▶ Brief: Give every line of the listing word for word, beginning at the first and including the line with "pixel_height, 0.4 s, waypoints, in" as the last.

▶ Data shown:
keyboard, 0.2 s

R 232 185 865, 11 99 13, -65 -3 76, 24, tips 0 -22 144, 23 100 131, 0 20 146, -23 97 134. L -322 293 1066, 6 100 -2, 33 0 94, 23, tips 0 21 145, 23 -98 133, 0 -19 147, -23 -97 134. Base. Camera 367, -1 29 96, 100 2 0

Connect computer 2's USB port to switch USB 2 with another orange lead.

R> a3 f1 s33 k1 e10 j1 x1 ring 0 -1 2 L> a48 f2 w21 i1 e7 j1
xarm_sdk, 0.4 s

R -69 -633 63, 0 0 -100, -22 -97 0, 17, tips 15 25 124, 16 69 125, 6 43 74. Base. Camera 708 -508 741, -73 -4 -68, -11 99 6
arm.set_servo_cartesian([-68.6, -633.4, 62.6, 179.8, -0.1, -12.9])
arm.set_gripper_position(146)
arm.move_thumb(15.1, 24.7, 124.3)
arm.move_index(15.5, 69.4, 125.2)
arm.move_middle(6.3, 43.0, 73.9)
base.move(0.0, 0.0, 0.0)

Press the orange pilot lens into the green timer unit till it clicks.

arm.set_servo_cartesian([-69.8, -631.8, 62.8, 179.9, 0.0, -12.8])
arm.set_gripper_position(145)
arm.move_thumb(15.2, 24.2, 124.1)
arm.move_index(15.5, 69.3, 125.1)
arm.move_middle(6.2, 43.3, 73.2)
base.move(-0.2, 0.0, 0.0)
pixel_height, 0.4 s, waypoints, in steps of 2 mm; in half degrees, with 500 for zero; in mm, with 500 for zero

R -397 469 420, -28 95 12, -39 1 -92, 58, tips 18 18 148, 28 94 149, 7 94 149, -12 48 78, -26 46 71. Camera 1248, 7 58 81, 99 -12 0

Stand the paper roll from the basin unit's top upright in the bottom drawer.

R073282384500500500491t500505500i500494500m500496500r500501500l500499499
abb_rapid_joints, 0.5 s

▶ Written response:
keyboard, 0.2 s

R 232 185 865, 11 99 13, -65 -3 76, 24, tips 0 -22 144, 23 100 131, 0 20 146, -23 97 134. L -322 293 1066, 6 100 -2, 33 0 94, 23, tips 0 21 145, 23 -98 133, 0 -19 147, -23 -97 134. Base. Camera 367, -1 29 96, 100 2 0

Connect computer 2's USB port to switch USB 2 with another orange lead.

R> a3 f1 s33 k1 e10 j1 x1 ring 0 -1 2 L> a48 f2 w21 i1 e7 j1
xarm_sdk, 0.4 s

R -69 -633 63, 0 0 -100, -22 -97 0, 17, tips 15 25 124, 16 69 125, 6 43 74. Base. Camera 708 -508 741, -73 -4 -68, -11 99 6
arm.set_servo_cartesian([-68.6, -633.4, 62.6, 179.8, -0.1, -12.9])
arm.set_gripper_position(146)
arm.move_thumb(15.1, 24.7, 124.3)
arm.move_index(15.5, 69.4, 125.2)
arm.move_middle(6.3, 43.0, 73.9)
base.move(0.0, 0.0, 0.0)

Press the orange pilot lens into the green timer unit till it clicks.

arm.set_servo_cartesian([-69.8, -631.8, 62.8, 179.9, 0.0, -12.8])
arm.set_gripper_position(145)
arm.move_thumb(15.2, 24.2, 124.1)
arm.move_index(15.5, 69.3, 125.1)
arm.move_middle(6.2, 43.3, 73.2)
base.move(-0.2, 0.0, 0.0)
pixel_height, 0.4 s, waypoints, in steps of 2 mm; in half degrees, with 500 for zero; in mm, with 500 for zero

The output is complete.